Maybe I will go pull a data sheet off and see if they have standard circuits for a 10x reducing circuit.

 

[Mikebits]

Have a read here. **broken link removed**

 

[dougy83]

Like Post #20 in this thread? https://www.electro-tech-online.com/threads/need-help-speedometer-signal-converter.128633/

Something like that. That one is a divide by 8 however.

Are these CMOS counters all stand alone ICs? I mean do they need passive devices RCs. etc to be calculated? Like what it says here: "4017" (a decade counter and 1-of-10 decoder in a single IC).

They are a stand-alone IC... but they need protection from spikes on the supply line and any input or outputs, hence the resistors and capacitors in the post you mentioned. The 4017 can divide by any value from 2 to 10.

 

[stuhagen]

I am having a hard time finding a specific design for this. I see this one but not sure what the IC1 is. Plus there are no R/C components. I do know that PIN 9 is the X10 reducer pinout. (Rest would be unused)
If someone can point me to a circuit design for a X10 reducer, I might be able to calculate the R/C components.

 

[MikeMl]

I am having a hard time finding a specific design for this. I see this one but not sure what the IC1 is. Plus there are no R/C components. I do know that PIN 9 is the X10 reducer pinout. (Rest would be unused)
If someone can point me to a circuit design for a X10 reducer, I might be able to calculate the R/C components.

This should do what you need. I designed it so you do not have to know what the amplitude of the input pulse train is. I also made it such that it should be relatively bullet-proof vis-a-vis the transients in the car's electrical system. The input signal is clamped such that a spike on the input shouldn't do anything, either. The output is set up for 0 to 5V; but it could be changed for 0 to 12V....

The simulation shows an input signal of 12V being clamped at 5V at the input of the counter. Write back if there is something you don't understand...

 

[stuhagen]

Awesome! If I knew more on how to use LT Splice simulation, I'd give it try. I will bread-board it and check it out on the scope. I know the power supply will be off Ign. somewhere. The output amplitude of the optical sensor is 5v. The PC reads it as a 5v input peaking at 500hz. So we will see how it down converts.

Stu

 

[MikeMl]

... So we will see how it down converts...

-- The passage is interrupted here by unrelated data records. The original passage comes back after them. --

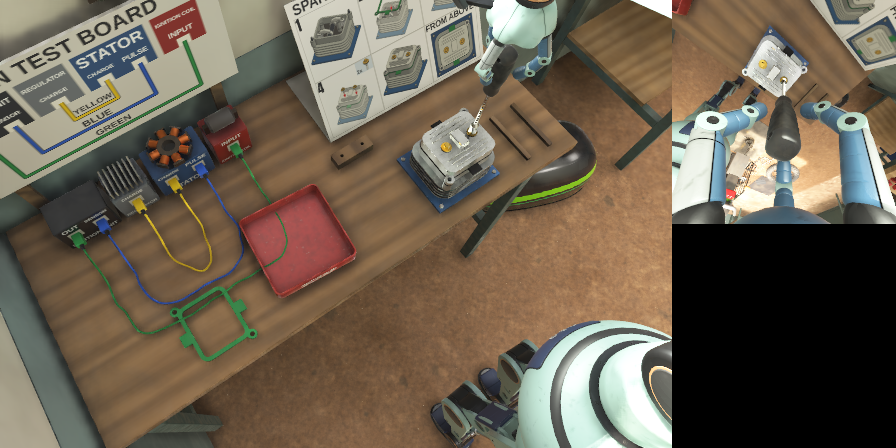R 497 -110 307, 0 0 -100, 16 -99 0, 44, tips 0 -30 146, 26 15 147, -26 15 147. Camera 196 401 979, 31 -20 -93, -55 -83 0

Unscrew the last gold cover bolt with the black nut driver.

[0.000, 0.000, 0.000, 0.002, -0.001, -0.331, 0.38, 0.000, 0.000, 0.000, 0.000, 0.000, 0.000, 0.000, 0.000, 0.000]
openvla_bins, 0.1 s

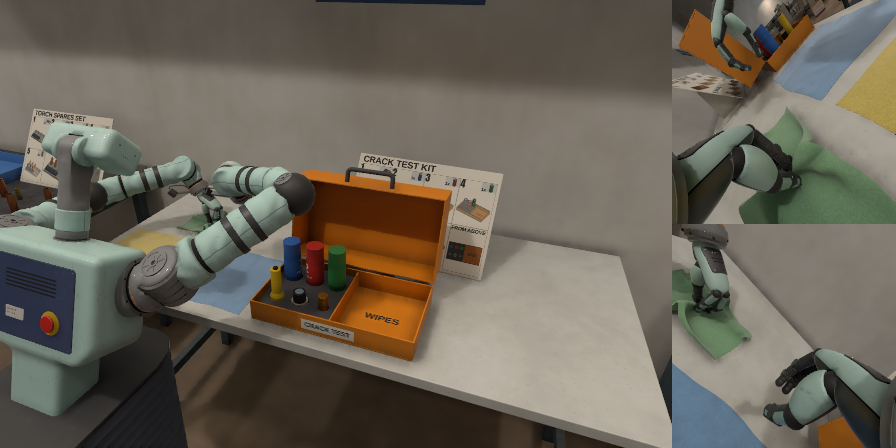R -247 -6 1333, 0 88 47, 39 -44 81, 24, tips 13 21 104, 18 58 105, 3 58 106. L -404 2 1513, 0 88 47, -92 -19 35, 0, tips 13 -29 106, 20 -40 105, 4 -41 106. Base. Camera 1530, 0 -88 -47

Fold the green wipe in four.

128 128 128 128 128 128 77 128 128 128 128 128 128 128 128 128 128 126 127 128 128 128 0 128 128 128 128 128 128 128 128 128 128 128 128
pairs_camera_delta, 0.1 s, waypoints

Minor nit, down converting usually refers to the heterodyne process, where Fo = Fin - Flo, where Flo is a local oscillator. Eg, 100.3MHz - 89.6Mhz = 10.7Mhz.
This is a frequency divider, where Fo = Fin/10.

 

[stuhagen]

Well, i will be honest. I graduated from EE school in 1978, and never really worked in the field. Ended up elsewhere! So these terms/design are familiar, but not ingrained!

 

[stuhagen]

This should do what you need. I designed it so you do not have to know what the amplitude of the input pulse train is. I also made it such that it should be relatively bullet-proof vis-a-vis the transients in the car's electrical system. The input signal is clamped such that a spike on the input shouldn't do anything, either. The output is set up for 0 to 5V; but it could be changed for 0 to 12V....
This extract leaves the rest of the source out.